Upgrading from 1.4.5 to 1.5.x (or 1.6.0) breaks terms aggregation. I tried to make a test-case, but could reproduce the issue with simple data.
Anyway, we've got tweets indexed from Twitter streaming API. The mapping is as follows: tweet-mapping.json and an example of one tweet is: example-tweet.json
With 1.4.x the following terms aggregation works as expected (returns buckets with user.id_str):
However, the same query with 1.5.x or 1.6.0 returns buckets where the keys are clearly from the "root" id_str (i.e. the unique key of the actual tweet, and not the user id -- and of course the count is always one).
I am sorry I was unable to draft a simple test case illustrating the issue. But does anyone have any idea what could be going on? Has something changed in the aggregations API?
This is concerning indeed. I know we have bugs in 1.x (will be fixed in 2.0) when the first part of a path also matches a type name, maybe you happen to have a type called user in your index? Does it change anything if you try to provide "tweet.user.id_str" as a field name?
Yes, providing tweet.user.id_str as the field seems to fix the issue. IMO this sounds like a very scary regression issue indeed... and again, I could not reproduce the issue with simple example.
Hmm... I wonder if we should just downgrade to 1.4.5, or try to modify all of our queries to include the doc-type as well... I guess according to documentation user.id_str should be enough, and the issue I described is an actual bug?
Indeed, this is an awful bug: https://github.com/elastic/elasticsearch/issues/4081. For the record, I don't think it is new to 1.5: the reason why you only see it now might be that elasticsearch had to re-read its mappings because of the upgrade which changed which maping is returned first in case there is ambiguity.
It is still unclear to me what would be the most future-proof way of solving this if I keep running with 1.6.0. Should I prefix ALL my queries/aggregations/filters etc. with the document-type?

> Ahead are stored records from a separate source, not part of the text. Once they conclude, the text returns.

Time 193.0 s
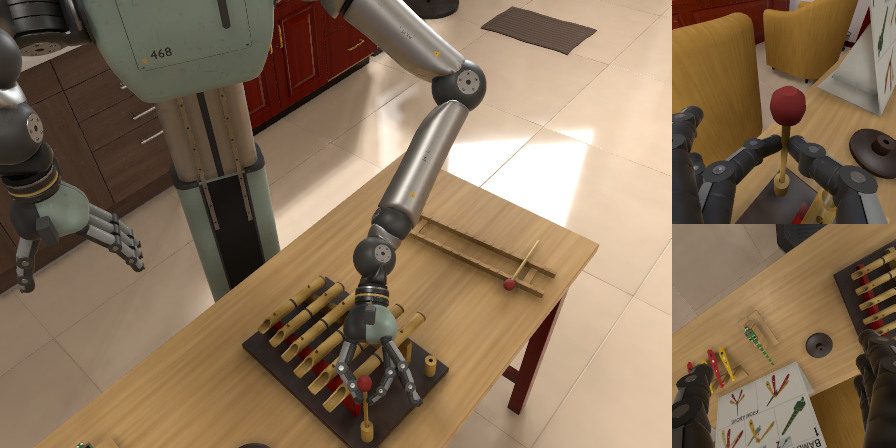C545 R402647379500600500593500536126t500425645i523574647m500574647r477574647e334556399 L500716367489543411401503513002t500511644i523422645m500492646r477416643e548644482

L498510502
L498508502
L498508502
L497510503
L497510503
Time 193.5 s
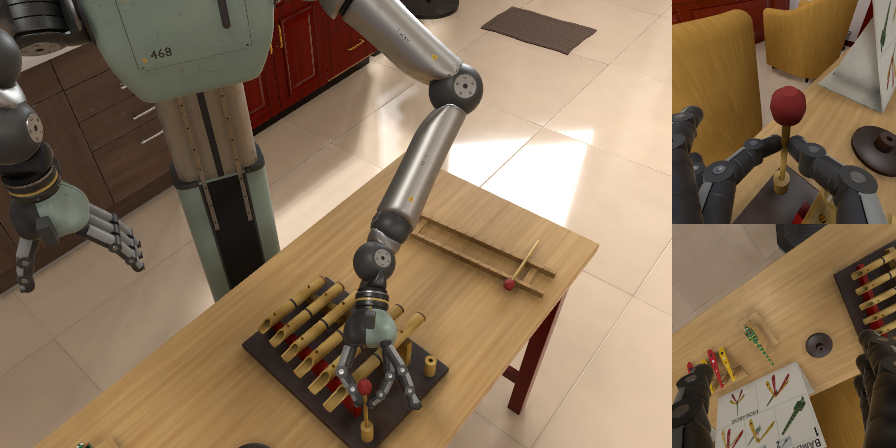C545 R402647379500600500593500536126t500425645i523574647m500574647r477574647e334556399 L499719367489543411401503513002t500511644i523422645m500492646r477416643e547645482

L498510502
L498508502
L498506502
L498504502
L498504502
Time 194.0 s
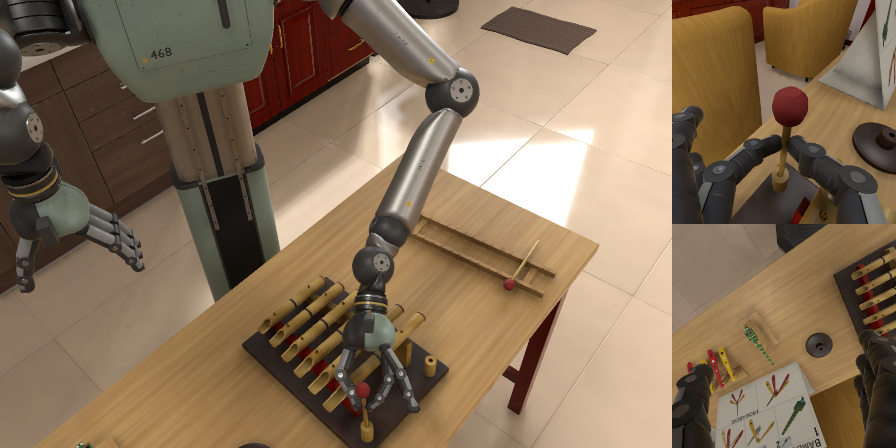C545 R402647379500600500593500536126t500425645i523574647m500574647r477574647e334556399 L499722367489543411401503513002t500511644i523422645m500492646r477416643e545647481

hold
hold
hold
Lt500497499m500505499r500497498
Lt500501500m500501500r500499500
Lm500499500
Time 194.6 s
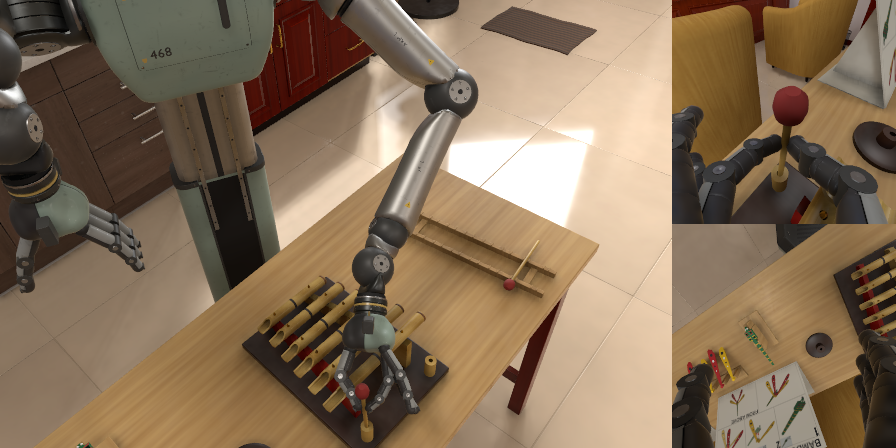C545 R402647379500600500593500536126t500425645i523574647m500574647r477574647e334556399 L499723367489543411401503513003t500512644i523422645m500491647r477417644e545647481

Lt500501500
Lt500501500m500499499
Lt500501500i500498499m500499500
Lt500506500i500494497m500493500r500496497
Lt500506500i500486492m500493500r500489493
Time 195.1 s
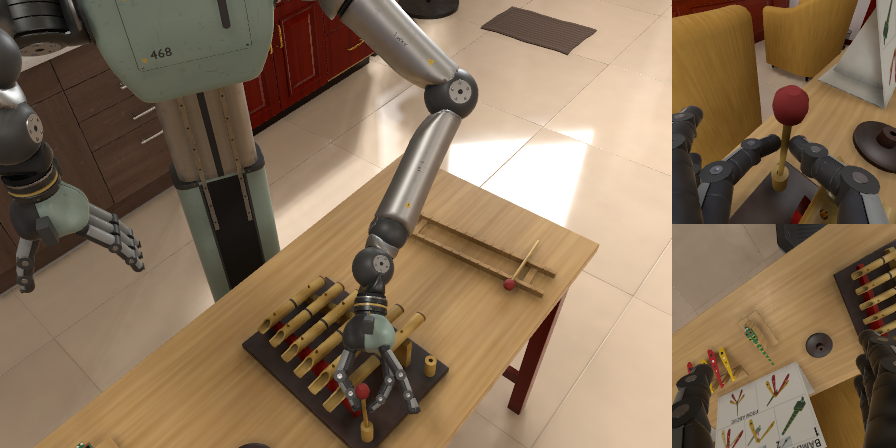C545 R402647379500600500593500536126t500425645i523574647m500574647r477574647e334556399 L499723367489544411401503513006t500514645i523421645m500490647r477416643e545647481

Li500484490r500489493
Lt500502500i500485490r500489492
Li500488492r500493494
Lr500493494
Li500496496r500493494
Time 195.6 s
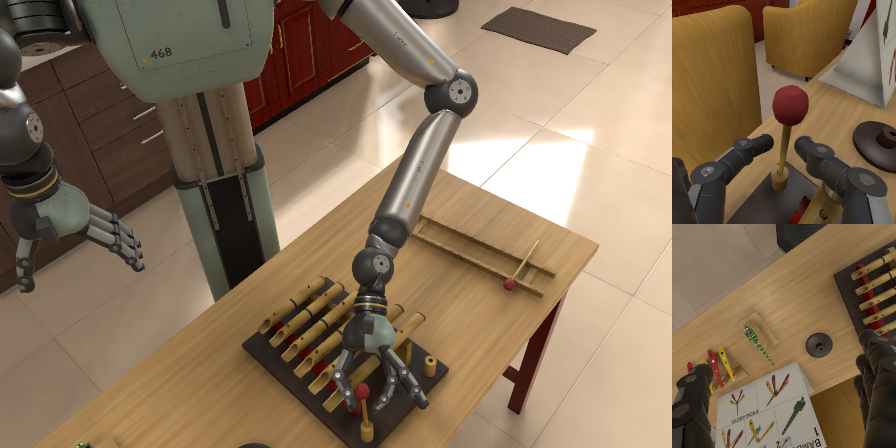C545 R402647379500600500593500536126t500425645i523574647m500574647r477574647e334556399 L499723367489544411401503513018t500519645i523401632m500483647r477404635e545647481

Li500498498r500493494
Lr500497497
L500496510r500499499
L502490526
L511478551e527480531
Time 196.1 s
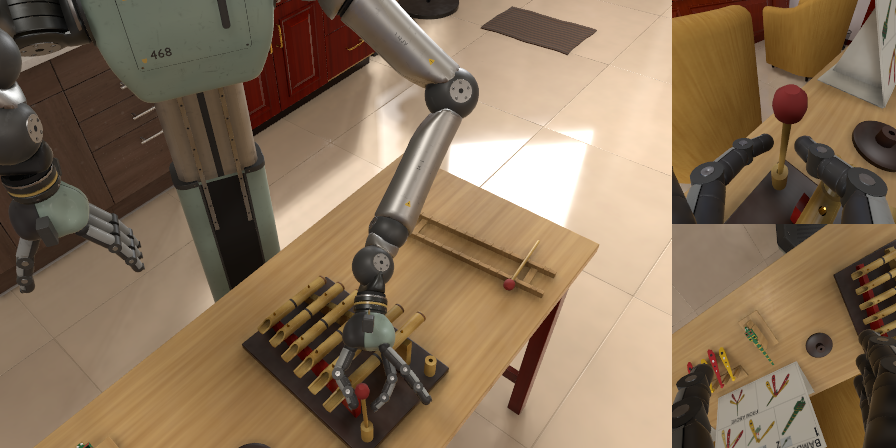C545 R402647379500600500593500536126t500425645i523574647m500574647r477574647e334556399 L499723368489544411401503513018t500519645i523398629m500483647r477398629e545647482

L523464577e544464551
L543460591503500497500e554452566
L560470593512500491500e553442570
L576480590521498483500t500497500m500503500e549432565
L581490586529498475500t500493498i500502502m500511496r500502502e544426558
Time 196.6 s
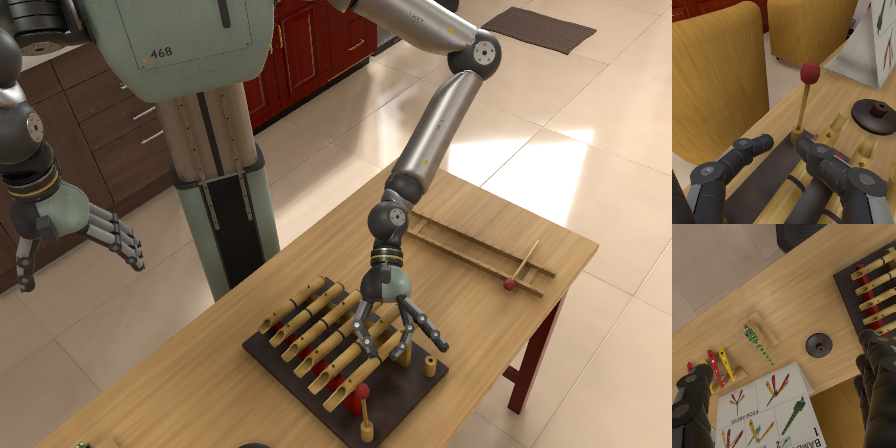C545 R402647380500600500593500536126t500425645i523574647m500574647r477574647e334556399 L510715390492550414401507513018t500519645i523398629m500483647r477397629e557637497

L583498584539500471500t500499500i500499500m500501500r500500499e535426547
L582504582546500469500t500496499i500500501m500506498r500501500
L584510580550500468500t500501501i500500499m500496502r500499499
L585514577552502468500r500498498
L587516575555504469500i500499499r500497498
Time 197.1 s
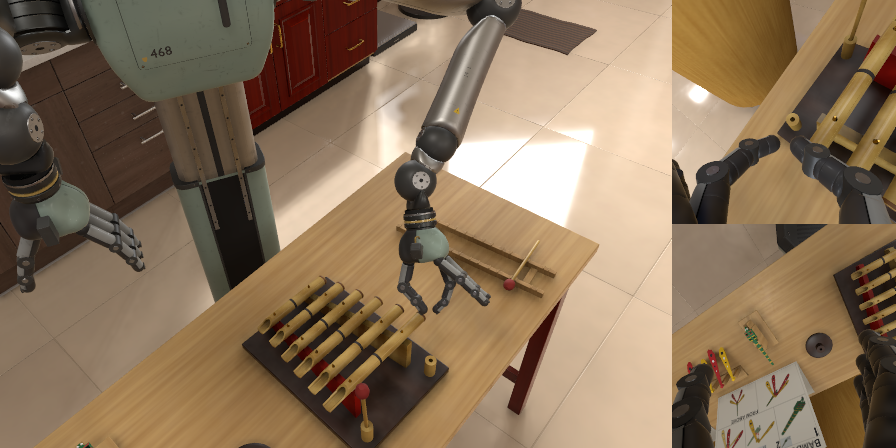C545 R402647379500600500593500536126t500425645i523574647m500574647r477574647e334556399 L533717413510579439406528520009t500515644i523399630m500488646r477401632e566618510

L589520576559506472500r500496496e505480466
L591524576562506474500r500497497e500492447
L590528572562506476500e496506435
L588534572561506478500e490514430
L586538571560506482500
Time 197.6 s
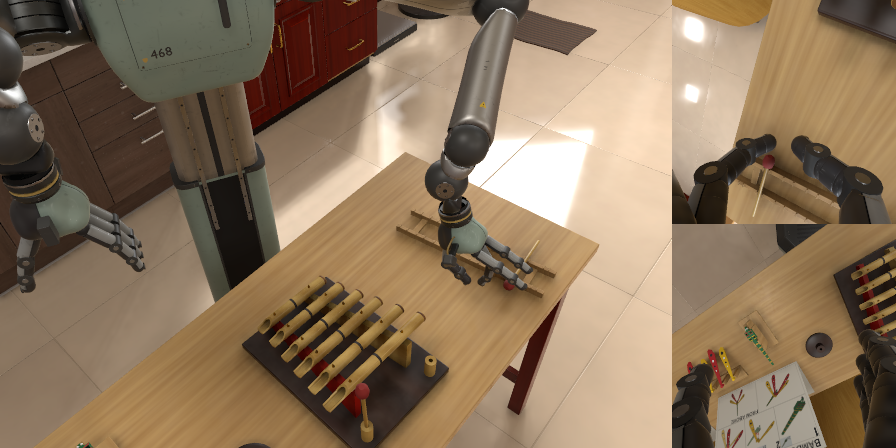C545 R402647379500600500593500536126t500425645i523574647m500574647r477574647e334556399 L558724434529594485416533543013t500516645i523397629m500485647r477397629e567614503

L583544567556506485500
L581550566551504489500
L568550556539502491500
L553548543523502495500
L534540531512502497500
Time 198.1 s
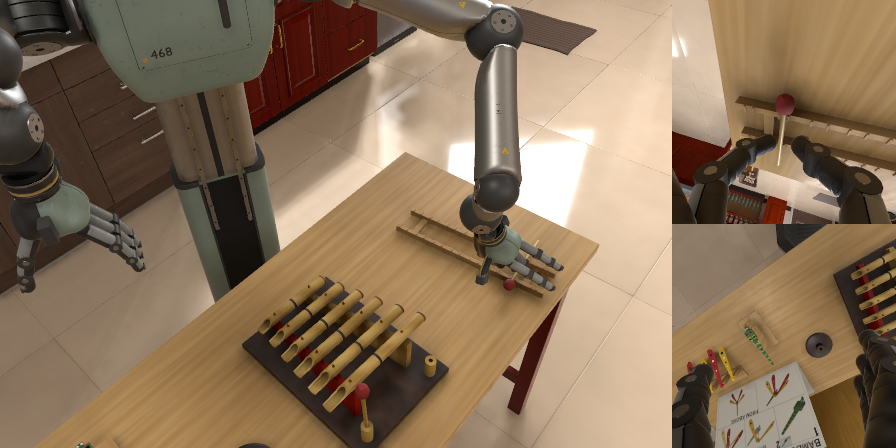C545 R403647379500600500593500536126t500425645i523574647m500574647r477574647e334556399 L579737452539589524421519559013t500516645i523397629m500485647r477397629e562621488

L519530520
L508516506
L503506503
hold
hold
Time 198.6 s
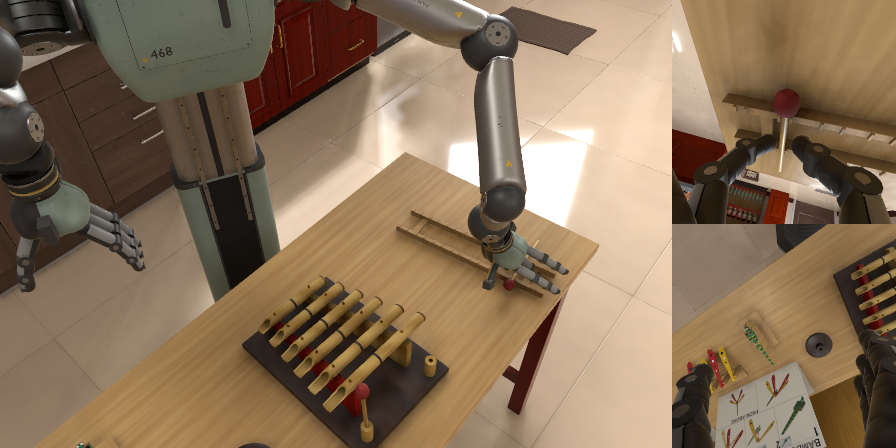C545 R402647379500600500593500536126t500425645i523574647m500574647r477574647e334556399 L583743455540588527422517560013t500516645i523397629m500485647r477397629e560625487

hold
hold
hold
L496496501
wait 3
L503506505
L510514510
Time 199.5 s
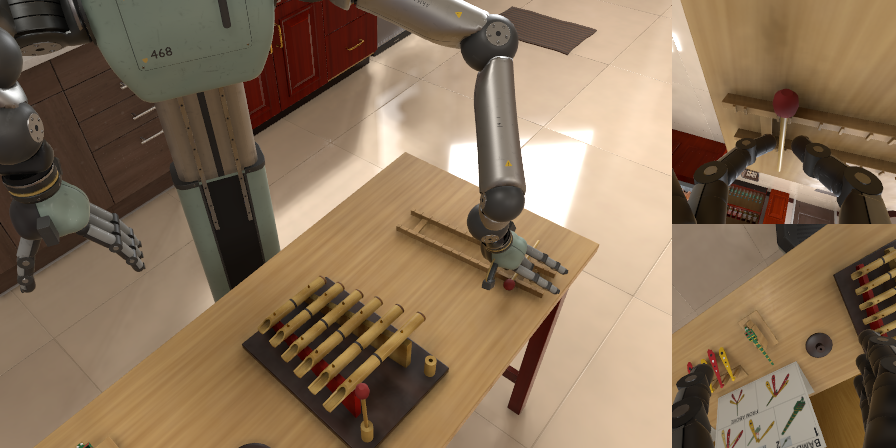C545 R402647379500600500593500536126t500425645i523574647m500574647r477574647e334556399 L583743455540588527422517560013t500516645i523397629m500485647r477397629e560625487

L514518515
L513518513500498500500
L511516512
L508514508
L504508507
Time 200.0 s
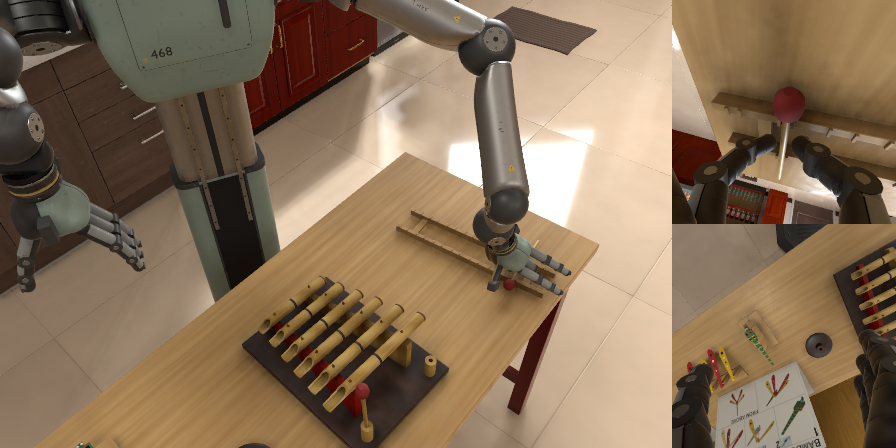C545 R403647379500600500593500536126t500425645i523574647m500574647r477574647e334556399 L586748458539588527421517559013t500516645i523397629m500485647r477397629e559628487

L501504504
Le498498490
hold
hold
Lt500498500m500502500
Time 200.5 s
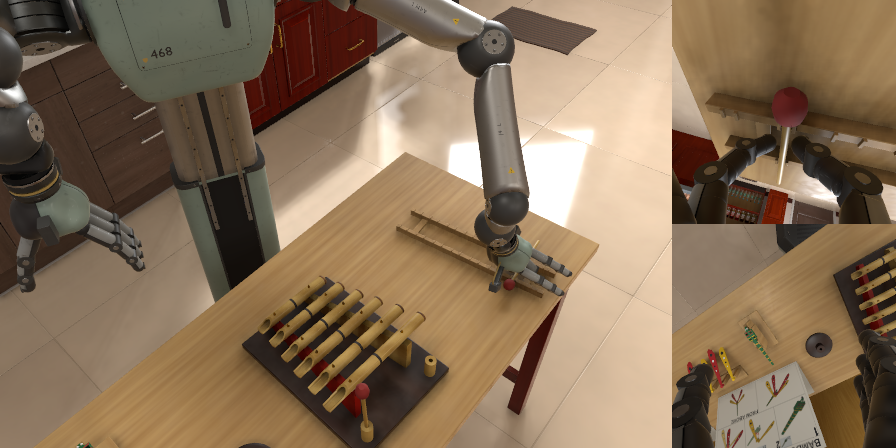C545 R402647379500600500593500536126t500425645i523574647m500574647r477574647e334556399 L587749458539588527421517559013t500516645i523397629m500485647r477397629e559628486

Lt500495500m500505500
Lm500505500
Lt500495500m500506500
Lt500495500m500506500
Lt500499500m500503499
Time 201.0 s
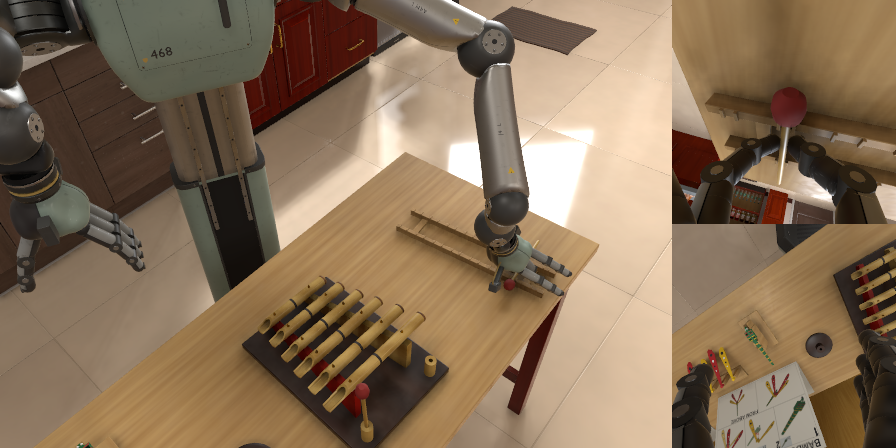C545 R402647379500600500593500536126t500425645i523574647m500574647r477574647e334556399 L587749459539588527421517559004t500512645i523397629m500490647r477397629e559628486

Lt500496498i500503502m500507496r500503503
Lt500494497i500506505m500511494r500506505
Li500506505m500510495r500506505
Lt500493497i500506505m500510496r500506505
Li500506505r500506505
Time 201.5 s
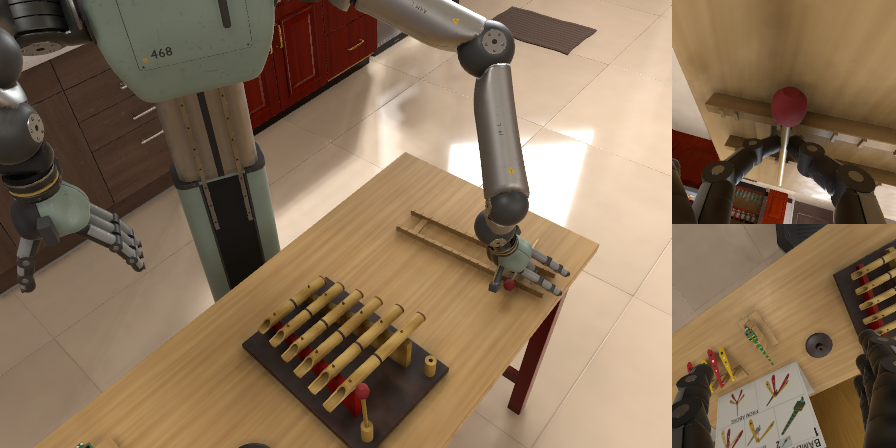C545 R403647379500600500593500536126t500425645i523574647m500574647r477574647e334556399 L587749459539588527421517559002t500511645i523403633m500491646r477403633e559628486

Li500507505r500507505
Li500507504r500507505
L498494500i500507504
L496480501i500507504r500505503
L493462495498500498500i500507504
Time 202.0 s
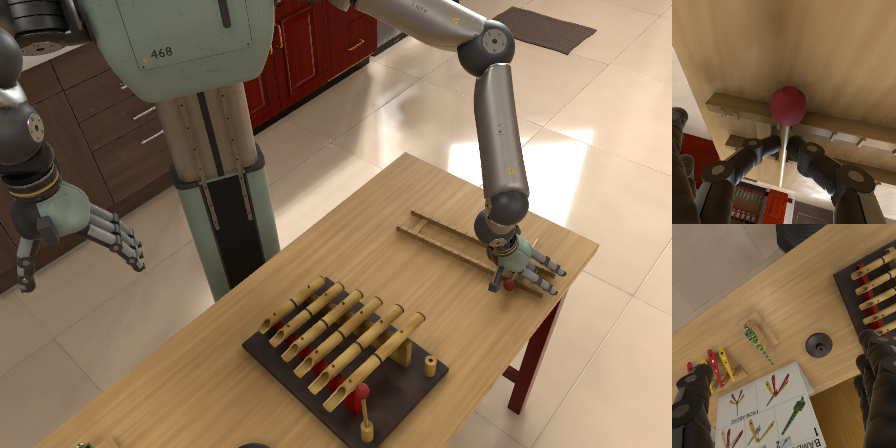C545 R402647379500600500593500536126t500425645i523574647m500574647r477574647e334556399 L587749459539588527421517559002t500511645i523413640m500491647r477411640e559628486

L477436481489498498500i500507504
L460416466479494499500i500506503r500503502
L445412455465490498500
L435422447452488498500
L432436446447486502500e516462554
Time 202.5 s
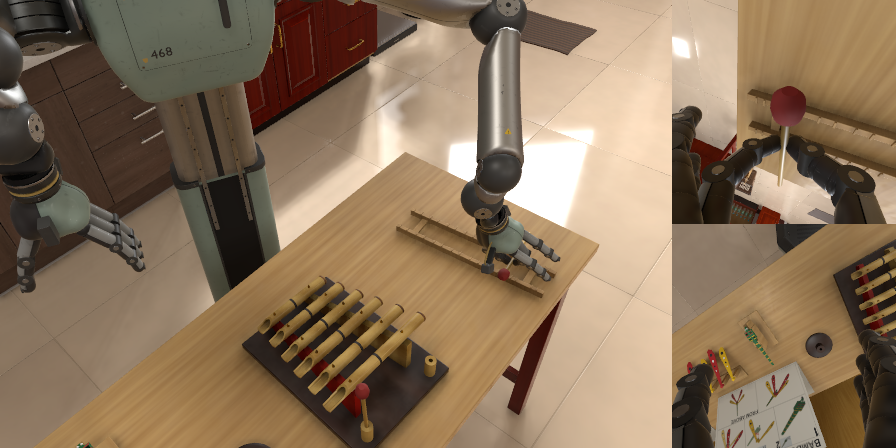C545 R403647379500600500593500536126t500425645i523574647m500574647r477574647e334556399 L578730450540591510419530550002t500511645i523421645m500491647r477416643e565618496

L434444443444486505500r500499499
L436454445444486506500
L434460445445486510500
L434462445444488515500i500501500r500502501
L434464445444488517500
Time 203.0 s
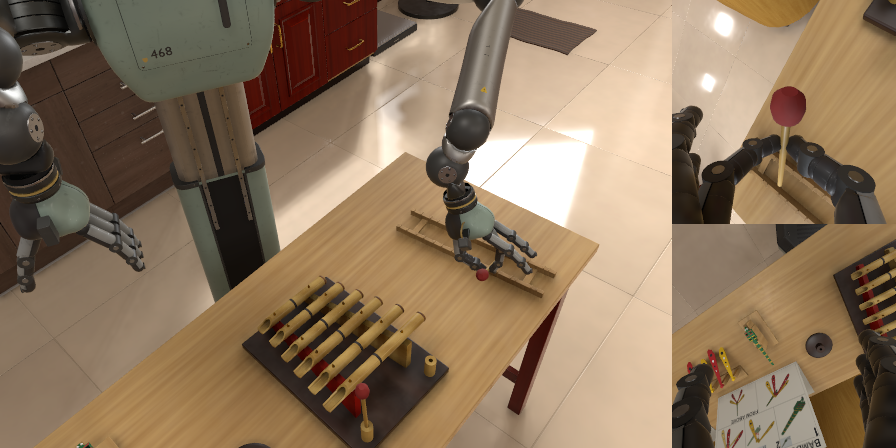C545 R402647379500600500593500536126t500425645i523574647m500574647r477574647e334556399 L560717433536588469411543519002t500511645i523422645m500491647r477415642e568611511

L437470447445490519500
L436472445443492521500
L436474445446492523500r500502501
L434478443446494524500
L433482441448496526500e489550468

I actually always thought that the url would part of field resolution. For example, the above-mentioned aggr-issue happens when I search by url /$MY_INDEX/tweet/_search. That is, the type is part of the url, so I don't understand why is the type required also in the query. :\
In my case I am not so much concerned with type clash restriction but with the fact that storing the fields in the same lucene field regardless of their type will skew frequencies when querying specific type not to mention that they must be anayzed in the same way etc.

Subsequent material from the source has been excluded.